ASP.Net Caching

6/27/2008

First off, I'm not going to be talking about saving an item to the view state, session state, etc. I'm talking about caching an item (for instance an HTML page) on the client's machine. And for anyone that has access to the IIS server itself and can turn the content expiration on or make it so that everything expires immediately (note that if you're using Mono, that link wont help you much). However that isn't always the case. But thankfully, ASP.Net allows us to set that up directly on each individual page using OutputCache.

   1: <%@ OutputCache %>

Under that we can set the duration, vary by control, header, etc. So really it isn't that much of an issue when it comes to a page item.  Now the issue is how do we setup caching for IHTTPHandlers and things of that nature? It's actually rather simple. All we need to do is use the context.Response.Cache object in the ProcessRequest function. This object allows us to do exactly what the directive above does (cache an item). We can set the duration before it expires, we can set the ability to vary by a parameter, etc. For example:

   1: context.Response.Cache.SetLastModified(ModifiedDate);
   2: context.Response.Cache.SetExpires(DateTime.Now.ToUniversalTime().AddDays(7));
   3: context.Response.Cache.SetCacheability(HttpCacheability.Public);
   4: context.Response.Cache.SetMaxAge(new TimeSpan(7, 0, 0, 0));
   5: context.Response.Cache.SetRevalidation(HttpCacheRevalidation.None);
   6: context.Response.Cache.SetETag(ETag);

The code above sets this item's last modified date and says that it should expire in seven days. The item may be cached by anything really since it's set to public, also no revalidation is required (normally though, you'd probably want the item to revalidate). It also sets an ETag for the item. An ETag, by the way, is really just something to tell one object/entity from another (usually just a hash of something, like last date modified).

So when the response is sent to the client, this information is put into the header of the transmission, and the client knows it. However, clients might still send a request to the server every time it wants to use the information (depending on the browser, settings, etc.).

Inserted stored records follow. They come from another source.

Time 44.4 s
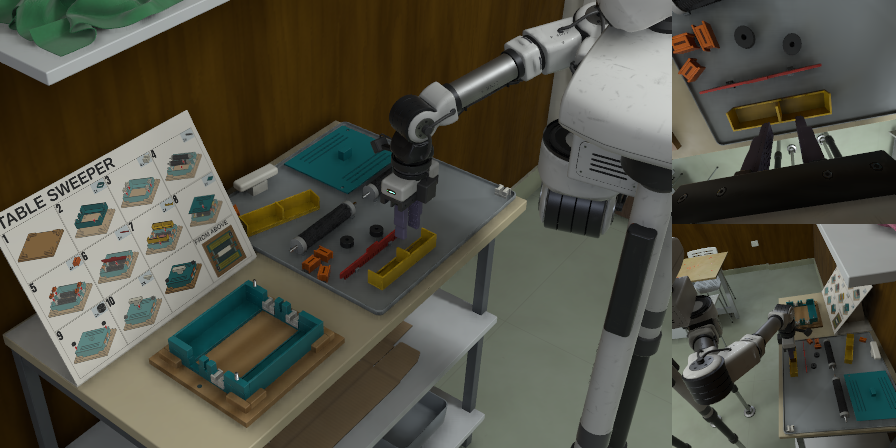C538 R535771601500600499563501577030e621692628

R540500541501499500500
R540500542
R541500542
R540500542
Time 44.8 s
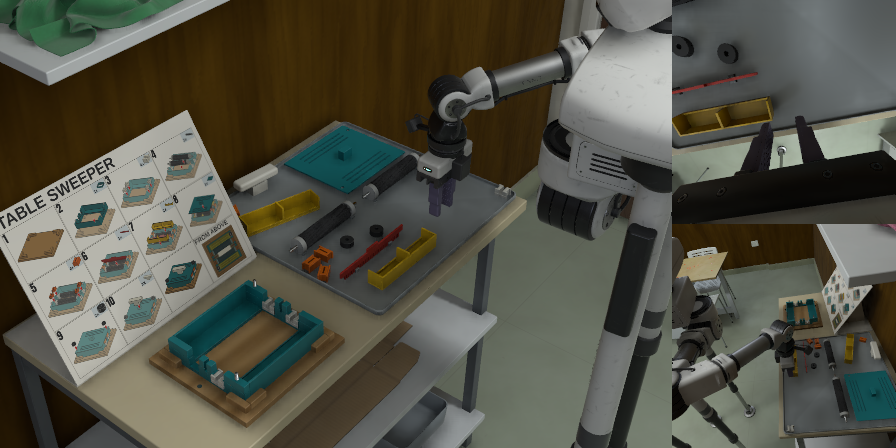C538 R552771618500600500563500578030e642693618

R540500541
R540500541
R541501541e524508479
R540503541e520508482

So how can we check if the item has been updated on the server?

If-None-Match

Remember the ETag we gave the response previously? It gets sent back to us as If-None-Match in the header section (which can be reached by looking at context.Request.Headers["If-None-Match"]). If this equals the current ETag for the item on the server, then we know that it hasn't been changed since the last time the client was here. In this case, all we need to do is:

   1: context.Response.StatusCode = (int)HttpStatusCode.NotModified;
   2: context.Response.End();

Now normally speaking, this is usually enough. However some browsers don't set the If-None-Match item. Instead what they use is the item:

If-Modified-Since

Instead of sending the ETag, what they will do is send back the date the item was modified (or at least the last date that the client knows it was modified).  In this case, all you need to do is compare the date that the client sends and the last time the item was actually modified. If they are equal, nothing has changed. However if the item has been changed since the If-Modified-Since date, we need to send the new information. There is one thing to note though when comparing the dates, the If-Modified-Since date does not include anything lower than seconds. So if you take the last modified date of a file, they're not going to match up as that includes milliseconds. So you are going to have to round those off first.

Now this wont cache an item on every browser. They can always set it up so that the browser doesn't cache anything, in which case you're out of luck. But since not many people do that, you should be good to go. Anyway, try it out yourself, leave feedback, and happy coding.